Claudio Bravo le dio la clasificación a la final a Chile

KAZÁN, RUSIA (AFP).– Chile jugará la final de la Copa de las Confederaciones en su debut en la competición tras batir en los penales (3-0 después del empate (0-0) a Portugal, con una espectacular actuación de su arquero y capitán Claudio Bravo, que paró los tres primeros lanzamientos, ayer en Kazán.

La campeona de Sudamérica jugará el domingo en San Petersburgo la final con el vencedor del México-Alemania, que se disputa hoy en Sochi.

Héroe en las tandas de penales frente a Argentina en las dos últimas finales de la Copa América que ganó Chile (2015 y 2016) al parar en cada una un lanzamiento, el portero del Mánchester City se superó a sí mismo y paró los tres primeros penales a Ricardo Quaresma, Moutinho y Nani.

Por el lado chileno marcaron Arturo Vidal, Charles Aránguiz y Alexis Sánchez.

Antes, en Kazán, ante 40.000 espectadores, Chile llevó la iniciativa y Portugal le entregó con gusto el mando. Ambos equipos tuvieron ocasiones para marcar, pero las desbarataron los arqueros, Rui Patricio para el campeón europeo y Bravo para el rey de América.

En el minuto 118, Chile rozó el gol en un doble remate a la madera. Primero disparó Vidal al poste desde la frontal y a continuación Martín Rodríguez al travesaño. El partido se fue a los penales, donde la fortuna sí que sonrió a la Roja.

 

 

Prueba de fuego para México

México afronta otra prueba de fuego: derrotar por primera vez a Alemania en un partido oficial, hoy en Sochi (15:00 hora argentina) en las semifinales de la Confederaciones.

La Mannschaft y el Tri se citarán por quinta vez en Sochi en un duelo de competición. El conjunto mexicano cayó 6-0 en la primera fase del Mundial de 1978, en los penales de los cuartos de 1986, en los octavos de 1998 (2-1) y en el partido por el tercer puesto de la Copa de las Confederaciones 2005 (4-3).

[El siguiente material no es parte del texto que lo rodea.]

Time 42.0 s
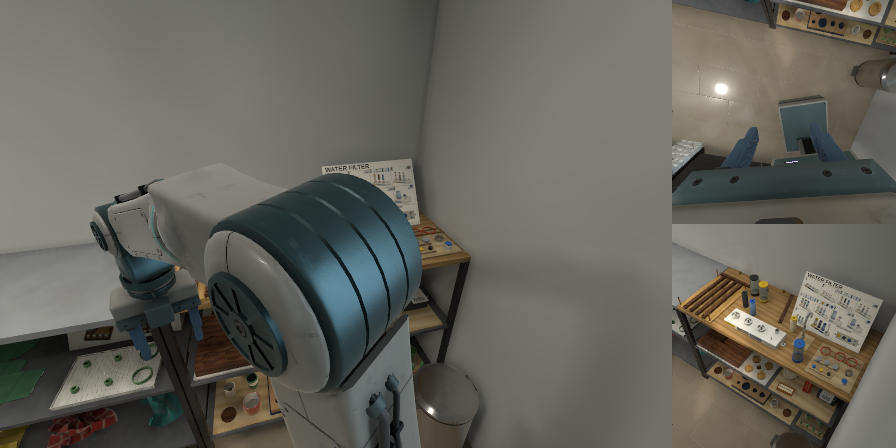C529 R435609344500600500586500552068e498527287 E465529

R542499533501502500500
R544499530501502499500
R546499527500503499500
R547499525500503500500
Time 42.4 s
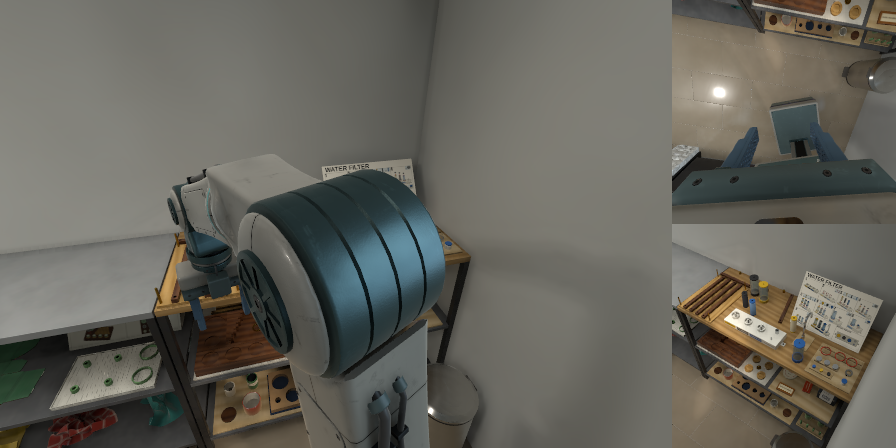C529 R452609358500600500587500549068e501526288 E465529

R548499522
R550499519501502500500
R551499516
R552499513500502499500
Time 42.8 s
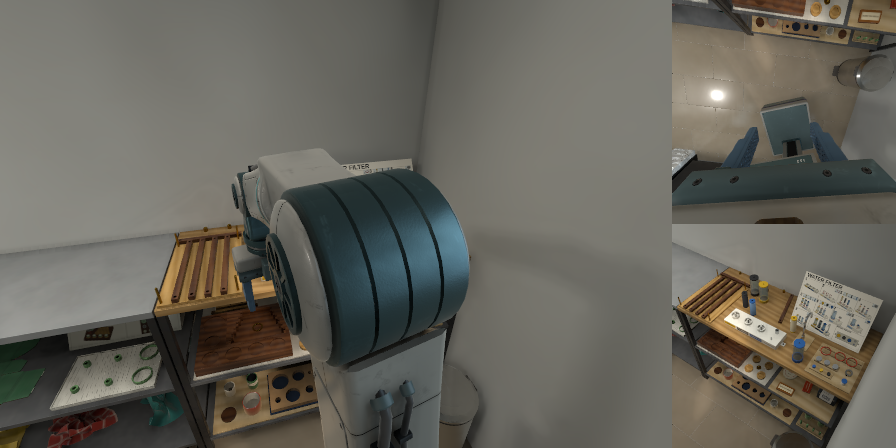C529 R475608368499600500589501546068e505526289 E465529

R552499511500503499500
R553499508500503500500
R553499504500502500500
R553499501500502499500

Cierto es que Alemania comparece en Rusia con un equipo en el que falta su columna vertebral de los últimos años, pero el grupo de jóvenes y meritorios citados por Joachim Löw juega con el cuchillo entre los dientes. Son conscientes de que se juegan una plaza en el grupo que defenderá el título mundial el próximo año en Rusia.

México, que ha logrado reunir en sus filas a los jugadores más talentosos del país, se ha mostrado como un conjunto con un amplio abanico de opciones en ataque, pero con muchas grietas en defensa.

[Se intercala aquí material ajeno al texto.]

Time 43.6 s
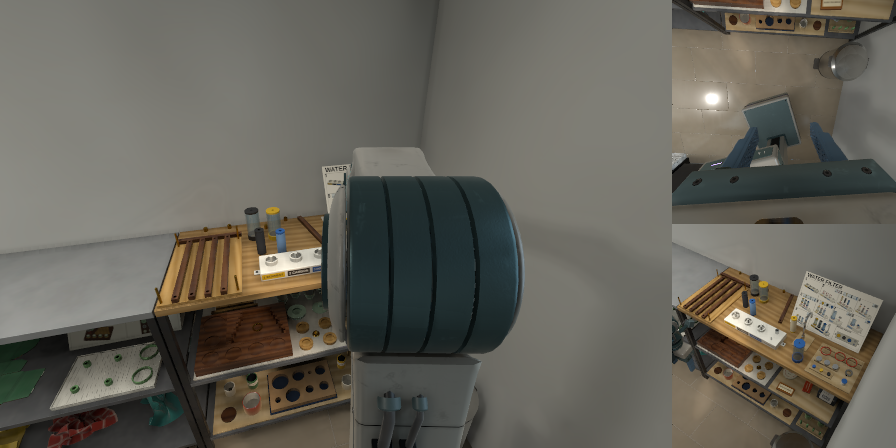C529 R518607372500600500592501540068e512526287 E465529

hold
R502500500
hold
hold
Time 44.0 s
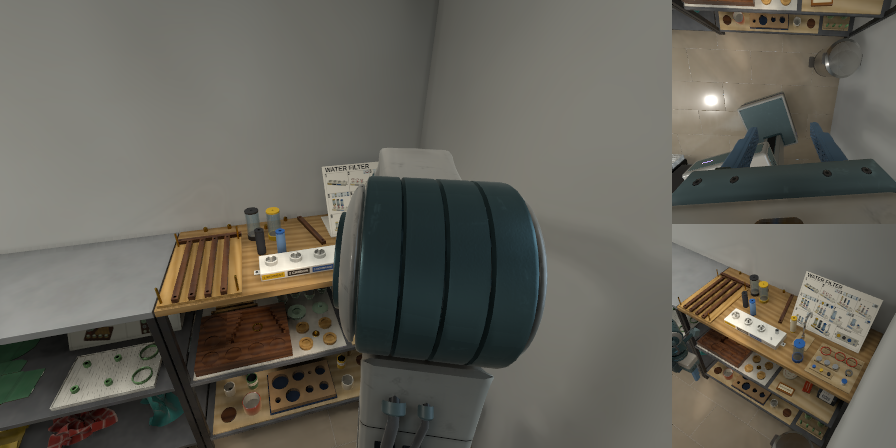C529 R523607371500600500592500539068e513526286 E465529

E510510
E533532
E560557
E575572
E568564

En la Confederaciones el equipo mexicano se ha visto obligado a remontar en los tres partidos de la primera fase (2-2 ante Portugal, 2-1 ante Nueva Zelanda y Rusia).

Los jugadores mexicanos han demostrado que son capaces de levantarse ante las condiciones adversas, aunque son conscientes de que sería mejor no tener que remar contracorriente contra Alemania.

La joven Mannschaft tampoco se ha mostrado como un bloque imperturbable: Australia fue capaz de marcarle dos tantos (3-2), frente a Chile (1-1) la defensa sufrió muchísimo en la primera parte y ante Camerún también cometieron un error que costó un gol (3-1).

 

 

Grietas en defensa

Tras caer 2-0 el año pasado en semifinales de la Eurocopa, Alemania ya suma 13 partidos sin perder, con diez victorias y un empate.

En el apartado de ausentes, México no podrá contar con Carlos Salcedo, que tuvo que abandonar la competición por una lesión en el hombro, Diego Reyes, con un problema muscular desde el partido contra Rusia, y el capitán Andrés Guardado, sancionado.

Entre las opciones de Osorio, jugar con Miguel Layún como lateral derecho, incluir a Oswaldo Alanís en el izquierdo, y alinear a Luis Reyes en el medio, en una línea que normalmente completarán Jonathan Dos Santos y Héctor Herrera.

Löw, que no tiene bajas, podría juntar en ataque a Lars Stindl y Timo Werner, ambos con dos goles en la competición – máximos realizadores junto con Ronaldo-, acompañando al capitán Julian Draxler, el habilidoso mediocampista que milita en el París Saint Germain.

 

La Roja volvió a festejar y se metió en la final tras vencer en los penales a Portugal. Esperará por Alemania o México.